Trafficked children working in UK 'cannabis farms'
Children are being trafficked into the UK to work in so-called 'cannabis factories' according to police.
The factories grow cannabis on an industrial scale.
They are typically located in private houses, but sometimes in agricultural and commercial properties.
A study for the Association of Chief Police Officers has found children are being used to tend crops, to illegally divert electricity for the factories, and to break into rival sites.
Even if the children are found they rarely talk about what has happened to them and often run away from local authority care.
The report into the commercial cultivation of cannabis shows how the number of factories discovered by the police has grown massively in recent years.
Between 2004 and 2007 police discovered an average of 800 factories a year.
In 2007/08 that rose to just over 3,000, and by 2009/10 it ballooned to almost 7,000.
ACPO says that rise is being driven by a number of factors. Commander Allan Gibson is the Association's lead on tackling cannabis production.

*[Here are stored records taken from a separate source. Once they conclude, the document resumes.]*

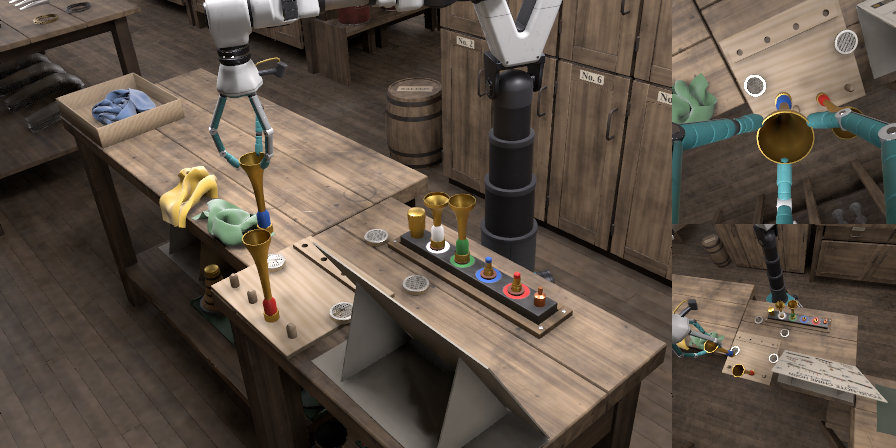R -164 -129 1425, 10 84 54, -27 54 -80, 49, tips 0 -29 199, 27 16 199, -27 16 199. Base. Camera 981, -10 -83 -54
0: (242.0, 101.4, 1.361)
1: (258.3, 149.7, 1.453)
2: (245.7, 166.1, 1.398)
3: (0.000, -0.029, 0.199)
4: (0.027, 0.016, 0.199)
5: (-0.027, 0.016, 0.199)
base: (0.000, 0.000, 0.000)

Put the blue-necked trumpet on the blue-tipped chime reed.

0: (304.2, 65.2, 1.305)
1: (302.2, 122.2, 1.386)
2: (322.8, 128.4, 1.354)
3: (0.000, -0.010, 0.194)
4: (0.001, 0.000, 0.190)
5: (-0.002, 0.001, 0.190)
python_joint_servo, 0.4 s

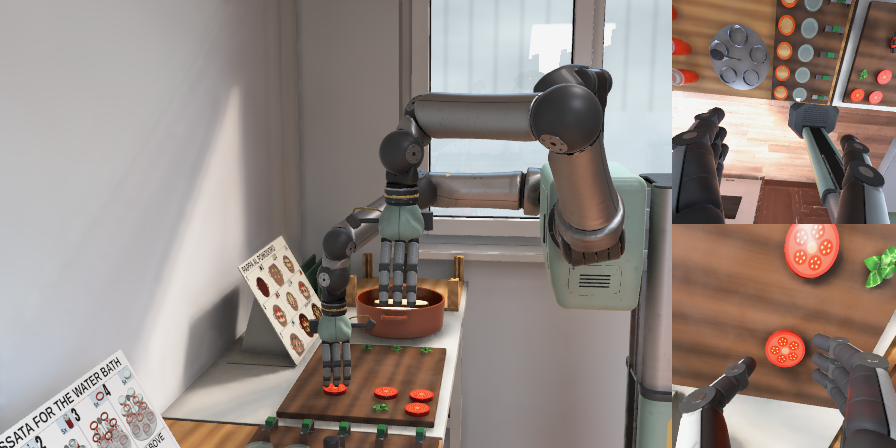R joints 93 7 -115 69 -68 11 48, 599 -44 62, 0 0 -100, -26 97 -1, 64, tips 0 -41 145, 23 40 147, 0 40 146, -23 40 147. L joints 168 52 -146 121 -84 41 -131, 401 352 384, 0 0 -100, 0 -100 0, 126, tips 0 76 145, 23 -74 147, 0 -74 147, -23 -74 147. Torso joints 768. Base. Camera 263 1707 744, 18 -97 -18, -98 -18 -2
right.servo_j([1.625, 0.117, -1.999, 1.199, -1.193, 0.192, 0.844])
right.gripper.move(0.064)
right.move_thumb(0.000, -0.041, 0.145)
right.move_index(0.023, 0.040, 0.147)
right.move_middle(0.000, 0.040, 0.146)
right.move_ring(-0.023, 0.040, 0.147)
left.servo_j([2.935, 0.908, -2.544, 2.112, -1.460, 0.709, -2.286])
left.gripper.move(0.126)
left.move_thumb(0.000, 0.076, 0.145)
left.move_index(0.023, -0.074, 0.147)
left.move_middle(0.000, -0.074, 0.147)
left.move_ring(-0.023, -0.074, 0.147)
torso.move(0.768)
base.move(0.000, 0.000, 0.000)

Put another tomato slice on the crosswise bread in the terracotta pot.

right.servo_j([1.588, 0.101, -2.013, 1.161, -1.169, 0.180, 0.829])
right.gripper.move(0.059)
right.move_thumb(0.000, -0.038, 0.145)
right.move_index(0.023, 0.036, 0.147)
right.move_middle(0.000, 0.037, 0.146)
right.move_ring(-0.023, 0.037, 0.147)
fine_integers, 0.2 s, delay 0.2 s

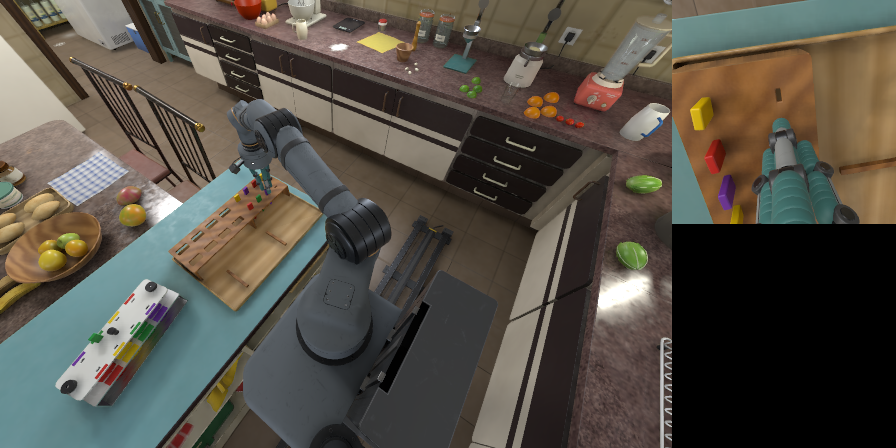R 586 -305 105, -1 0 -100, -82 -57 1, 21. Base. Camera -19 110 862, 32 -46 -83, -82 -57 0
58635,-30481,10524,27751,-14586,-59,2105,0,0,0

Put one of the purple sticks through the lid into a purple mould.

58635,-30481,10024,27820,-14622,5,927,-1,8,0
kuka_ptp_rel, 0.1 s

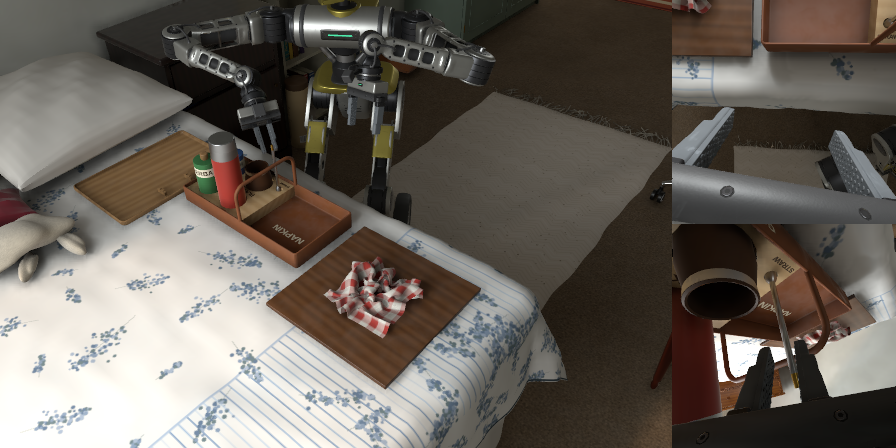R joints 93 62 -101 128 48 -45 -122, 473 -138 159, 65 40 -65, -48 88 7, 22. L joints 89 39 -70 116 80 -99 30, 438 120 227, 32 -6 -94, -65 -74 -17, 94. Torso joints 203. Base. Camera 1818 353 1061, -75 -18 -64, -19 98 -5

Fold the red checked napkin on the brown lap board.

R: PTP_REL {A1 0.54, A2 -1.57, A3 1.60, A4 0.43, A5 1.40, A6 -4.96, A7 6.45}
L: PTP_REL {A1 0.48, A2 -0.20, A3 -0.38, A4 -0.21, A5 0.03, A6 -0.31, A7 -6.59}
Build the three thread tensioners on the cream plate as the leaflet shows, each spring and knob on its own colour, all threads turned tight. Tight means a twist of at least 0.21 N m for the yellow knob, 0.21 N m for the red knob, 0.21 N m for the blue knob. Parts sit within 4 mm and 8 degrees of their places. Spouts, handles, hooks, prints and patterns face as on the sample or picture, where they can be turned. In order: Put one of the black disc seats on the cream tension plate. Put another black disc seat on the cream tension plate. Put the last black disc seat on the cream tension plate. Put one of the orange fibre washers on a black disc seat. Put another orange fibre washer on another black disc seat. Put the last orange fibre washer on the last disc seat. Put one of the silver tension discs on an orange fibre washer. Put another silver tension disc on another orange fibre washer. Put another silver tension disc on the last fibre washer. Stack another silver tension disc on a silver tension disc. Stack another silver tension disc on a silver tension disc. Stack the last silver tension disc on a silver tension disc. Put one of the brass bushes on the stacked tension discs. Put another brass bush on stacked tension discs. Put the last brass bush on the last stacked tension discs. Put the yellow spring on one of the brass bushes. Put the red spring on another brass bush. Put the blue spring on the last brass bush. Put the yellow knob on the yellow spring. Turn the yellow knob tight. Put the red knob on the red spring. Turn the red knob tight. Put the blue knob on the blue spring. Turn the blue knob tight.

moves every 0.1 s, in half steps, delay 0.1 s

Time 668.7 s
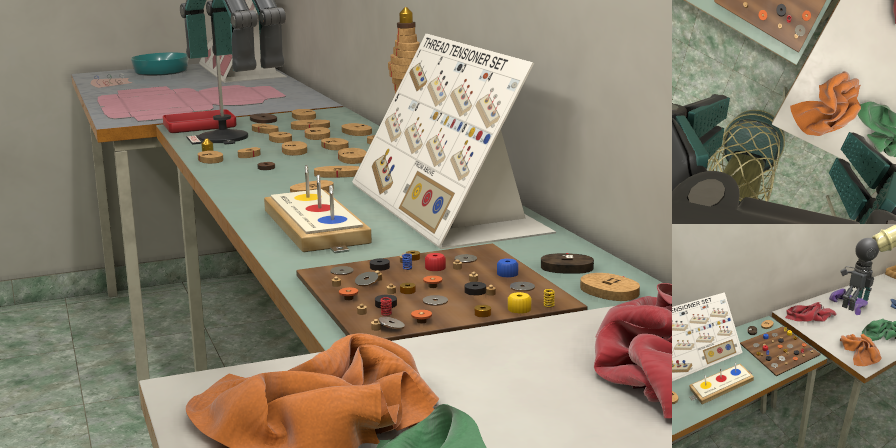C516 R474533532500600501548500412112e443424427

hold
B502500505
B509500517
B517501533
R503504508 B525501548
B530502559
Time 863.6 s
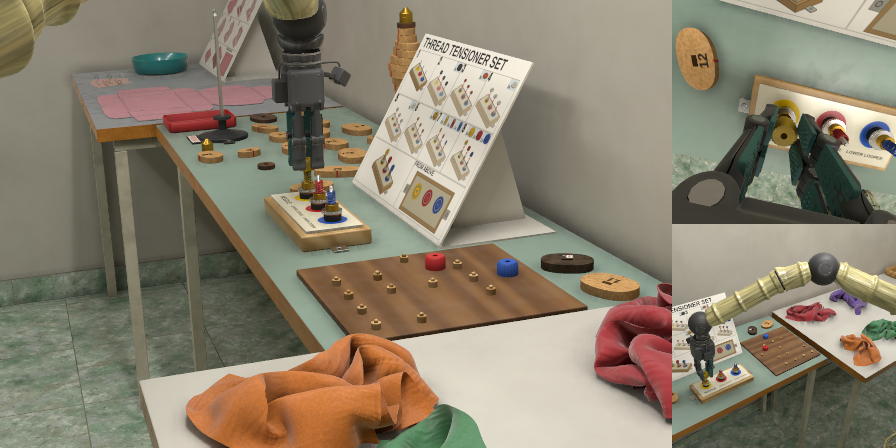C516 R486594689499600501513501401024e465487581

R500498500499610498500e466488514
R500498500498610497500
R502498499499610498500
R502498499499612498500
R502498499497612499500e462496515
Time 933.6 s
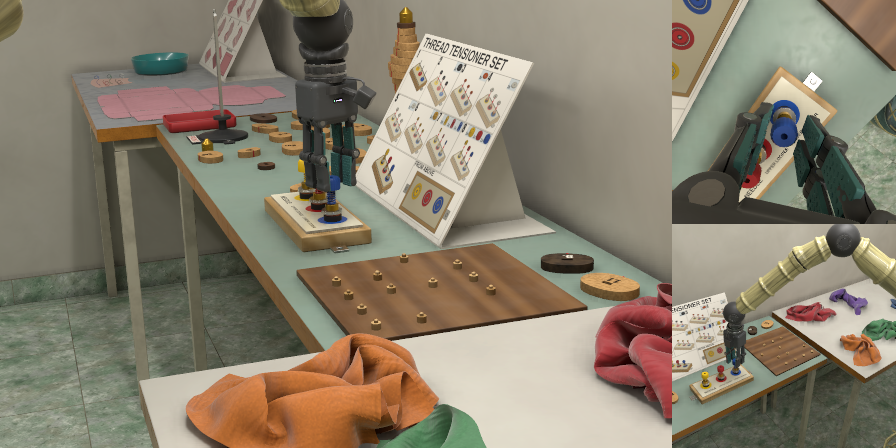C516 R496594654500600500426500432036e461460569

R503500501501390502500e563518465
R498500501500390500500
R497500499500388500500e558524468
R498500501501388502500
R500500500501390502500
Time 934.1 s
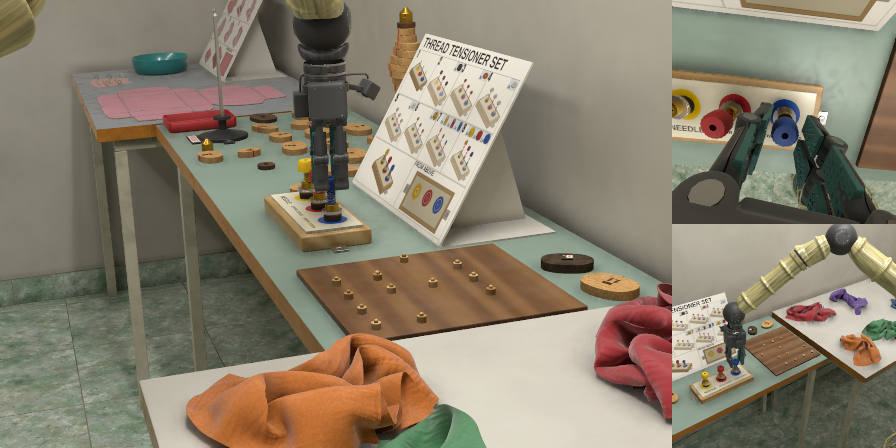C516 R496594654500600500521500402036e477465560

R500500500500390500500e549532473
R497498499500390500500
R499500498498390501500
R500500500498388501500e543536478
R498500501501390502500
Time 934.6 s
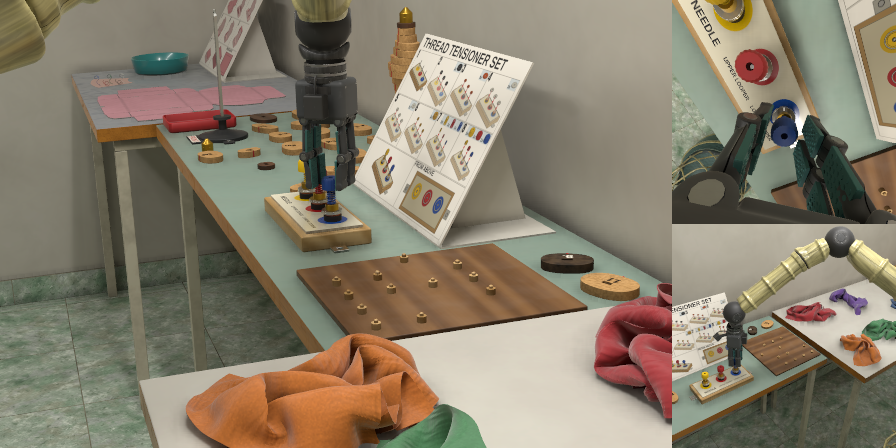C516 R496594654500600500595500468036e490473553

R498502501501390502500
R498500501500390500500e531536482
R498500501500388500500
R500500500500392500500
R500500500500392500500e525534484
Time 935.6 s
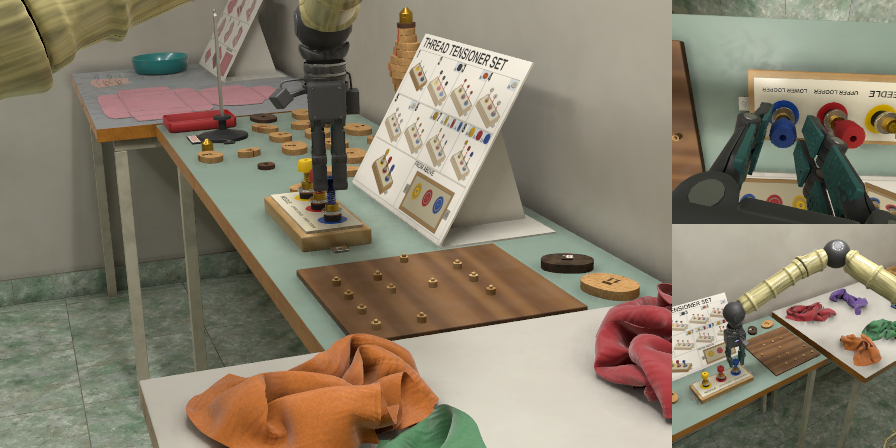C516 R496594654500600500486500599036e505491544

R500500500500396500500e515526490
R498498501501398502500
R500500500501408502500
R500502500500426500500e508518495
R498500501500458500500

"The police response is now stronger and more effective through better co-ordination and intelligence sharing between forces and other agencies and more covert operations against the operators.
The level of publicity around cannabis since its reclassification in 2008 has meant that more members of the community are now reporting any unusual signs of habitation in buildings and houses which is leading to more detections."
Criminals have traditionally used residential homes for the factories, blacking out windows and installing high intensity lighting and a watering system to propagate the plants.
'Gardeners' rarely let out
The report explains how illegal Chinese and Vietnamese immigrants are trafficked into the country and then put to work as 'gardeners' in the factories.
They can pay up to £10,000 per person to be smuggled into the UK and many then have to pay off their debts by tending to the cannabis plants.
They are often left instructions in their own language telling them how and when to feed the plants.
They are rarely, if ever, allowed to leave the property until the crop is ready to be harvested, with food and other necessities being brought to them.
The report says children have been trafficked into the UK to work in factories, to divert electricity and to raid rival cannabis farms.
Even if they are found by the authorities getting their co-operation has proved extremely difficult.
"Children identified as victims of trafficking appear extremely wary of authorities and communicate little about their experiences in exploitation or about their captors.
"This may be because they are fearful for family members, as many will have unpaid debts, perhaps explaining their reasons for not disclosing information and going missing from care."
As well as growing cannabis the intelligence suggests the criminals who grow cannabis are involved in a range of criminal activity.
That includes producing and distributing most types and classes of drugs, counterfeit currency, fake DVDs, money laundering, prostitution, forgery and what they call 'bad on bad' crimes such as extortion, blackmail, kidnap, robbery and assault.